Imagine you’re 22 years old, working your first professional job at a hospital, and you’re getting your required flu vaccine. Everything is going fine. Then suddenly, you go into cardiac arrest.
“Luckily, I was in a hospital when it happened so my co-workers and doctors were able to take care of me,” says Hau’oli Sproat-Lancaster. “They saved my life.”
After coding multiple times, she was transported by Flight for Life from Grand Junction to UCHealth, where she was in a coma for five days and the ICU for 17.
“The doctors had no idea what was wrong with me, and to this day, they still don’t know why I went into heart failure,” she says.
Not the Best Patient
After several days in a coma, Sproat-Lancaster gradually came out of it but was confused. “I woke up in a different part of Colorado and I was thinking, ‘What the hell is going on?’. I saw my mom, and I knew my mom was back in Hawaii [where Sproat-Lancaster grew up], so it was such a scary moment.”
Sproat-Lancaster admits she was not a nice patient when she was in the ICU. She didn’t want to take her medication or do anything the nurses told her to do.
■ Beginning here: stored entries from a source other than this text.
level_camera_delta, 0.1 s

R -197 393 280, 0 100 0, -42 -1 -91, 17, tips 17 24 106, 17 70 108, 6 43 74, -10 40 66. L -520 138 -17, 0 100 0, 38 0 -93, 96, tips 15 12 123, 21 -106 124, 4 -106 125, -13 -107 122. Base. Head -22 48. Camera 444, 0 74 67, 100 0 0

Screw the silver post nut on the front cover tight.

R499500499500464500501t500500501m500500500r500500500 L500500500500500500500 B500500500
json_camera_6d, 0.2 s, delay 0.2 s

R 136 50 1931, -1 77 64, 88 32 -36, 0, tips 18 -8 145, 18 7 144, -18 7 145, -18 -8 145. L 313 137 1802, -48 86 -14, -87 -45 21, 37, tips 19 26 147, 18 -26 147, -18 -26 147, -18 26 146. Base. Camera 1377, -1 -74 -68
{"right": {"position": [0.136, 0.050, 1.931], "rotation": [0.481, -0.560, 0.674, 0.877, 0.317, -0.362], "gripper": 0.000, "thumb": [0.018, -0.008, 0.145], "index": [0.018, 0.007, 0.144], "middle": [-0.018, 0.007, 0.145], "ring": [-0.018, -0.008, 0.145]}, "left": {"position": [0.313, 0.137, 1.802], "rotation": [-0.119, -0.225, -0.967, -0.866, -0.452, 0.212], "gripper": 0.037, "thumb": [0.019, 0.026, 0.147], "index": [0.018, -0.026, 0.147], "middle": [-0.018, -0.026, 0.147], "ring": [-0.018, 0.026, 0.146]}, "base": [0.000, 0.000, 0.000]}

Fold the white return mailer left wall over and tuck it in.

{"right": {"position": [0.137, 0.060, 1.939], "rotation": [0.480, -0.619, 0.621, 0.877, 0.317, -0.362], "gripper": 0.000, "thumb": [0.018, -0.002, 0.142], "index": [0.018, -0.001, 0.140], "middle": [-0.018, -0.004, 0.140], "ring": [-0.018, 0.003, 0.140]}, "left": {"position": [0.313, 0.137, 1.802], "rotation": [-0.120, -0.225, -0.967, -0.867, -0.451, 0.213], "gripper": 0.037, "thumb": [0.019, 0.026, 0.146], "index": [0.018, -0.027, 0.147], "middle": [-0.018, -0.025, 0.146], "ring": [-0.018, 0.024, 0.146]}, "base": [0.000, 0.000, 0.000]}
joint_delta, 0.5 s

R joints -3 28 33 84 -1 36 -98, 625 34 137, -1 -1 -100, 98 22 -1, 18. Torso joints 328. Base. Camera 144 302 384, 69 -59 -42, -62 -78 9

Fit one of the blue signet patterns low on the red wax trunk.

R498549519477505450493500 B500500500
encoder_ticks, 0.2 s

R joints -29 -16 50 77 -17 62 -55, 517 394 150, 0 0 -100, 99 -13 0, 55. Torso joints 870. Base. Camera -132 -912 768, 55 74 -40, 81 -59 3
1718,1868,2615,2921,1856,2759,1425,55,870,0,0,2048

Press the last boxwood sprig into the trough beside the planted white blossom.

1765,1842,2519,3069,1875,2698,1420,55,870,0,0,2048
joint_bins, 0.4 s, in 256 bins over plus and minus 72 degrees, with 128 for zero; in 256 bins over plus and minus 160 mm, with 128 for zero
“You’re in a vulnerable state, you don’t know what’s going on. You don’t know if you’re going to die,” she says.
“They Were Heroes to Me”
CU Nursing student Hau’oli Sproat-Lancaster. |
The nurses at UCHealth gave her such compassionate care, and it got Sproat-Lancaster thinking about switching to a nursing career. Months before her cardiac arrest, she had earned a degree in athletic training.
“Those nurses took care of me,” she says. “They were heroes to me. I know a lot of people say it’s a doctor who’s a hero – but for me, it was my nurses who got me through the toughest time of my life.”
Sproat-Lancaster was in recovery for three months. She went back to working in healthcare in Grand Junction and at UCHealth for a few years before enrolling in the University of Colorado College of Nursing at Anschutz Medical Campus’ BS in Nursing Accelerated (UCAN) program.
“I grew a passion for helping people. I feel like I can relate to how hard a hospital stay is and how scary it is,” she says. “I wouldn’t be here if it wasn’t for doctors and nurses in Grand Junction and UCHealth. I’m lucky to still be here, and I wanted to learn from the hospital system that took care of me.”
Adjusting to a New Lifestyle
Sproat-Lancaster is in chronic heart failure. She takes medication and has a defibrillator implanted in her chest. She says right after her recovery, she would be short of breath after walking around the grocery store and would be afraid to go anywhere alone.
“It was very discouraging, because one moment I was with my friends doing all sorts of things, and then the next moment, I was afraid to go on walks because I thought I was going to die,” she says.
It took about three years for Sproat-Lancaster to accept what happened to her.
“For a long time, I was afraid to do anything, but eventually I got clearance from my doctor to do more things,” she says.
Sproat-Lancaster plans to move back to Hawaii after graduation and wants to work in cardiac care to treat patients just like her. She’s been away from her home state for 10 years and wants to be closer to family.
“I know firsthand that life is short, and I don’t know if I’m promised tomorrow,” she says. “With nursing, there’s an opportunity to work anywhere in the world and my goal has been to go back home and take care of my Hawaiian community."